We start things off by using the $\zeta$ Riemann's function, defined as:

$$\zeta(s)= \sum_{n=1}^{\infty}\frac{1}{n^s}, \; \mathfrak{Re}(s)>1$$

which converges absolutely since all terms are positive. That the series converges if $\mathfrak{Re}(s)>1$ is an immediate consequence of the integral test.
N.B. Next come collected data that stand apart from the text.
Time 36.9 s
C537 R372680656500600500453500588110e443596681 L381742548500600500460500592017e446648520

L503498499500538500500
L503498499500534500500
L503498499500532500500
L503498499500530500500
Now, splitting the series into odd and even terms we get that:

$$\zeta(s)= \sum_{n=1}^{\infty}\frac{1}{(2n)^s}+ \sum_{n=0}^{\infty}\frac{1}{(2n+1)^s} \Leftrightarrow \zeta(s)= \frac{1}{2^s}\zeta(s) + \sum_{n=1}^{\infty}\frac{1}{(2n+1)^s} \Leftrightarrow$$ $$\Leftrightarrow \sum_{n=1}^{\infty}\frac{1}{(2n+1)^s} =(1-2^{-s})\zeta(s) \tag{1}$$

what we wanted.

Going one step further one can now prove the functional equation of $\eta$ Dirichlet function. This function is defined as:

$$\eta(s)= \sum_{n=1}^{\infty}\frac{(-1)^{n-1}}{n^s} , \; \mathfrak{Re}(s)>1$$

and converges absolutely since $\displaystyle \sum_{n=1}^{\infty}\left | \frac{(-1)^{n-1}}{n^s} \right |= \sum_{n=1}^{\infty}\frac{1}{n^s}=\zeta(s)$ as shown above.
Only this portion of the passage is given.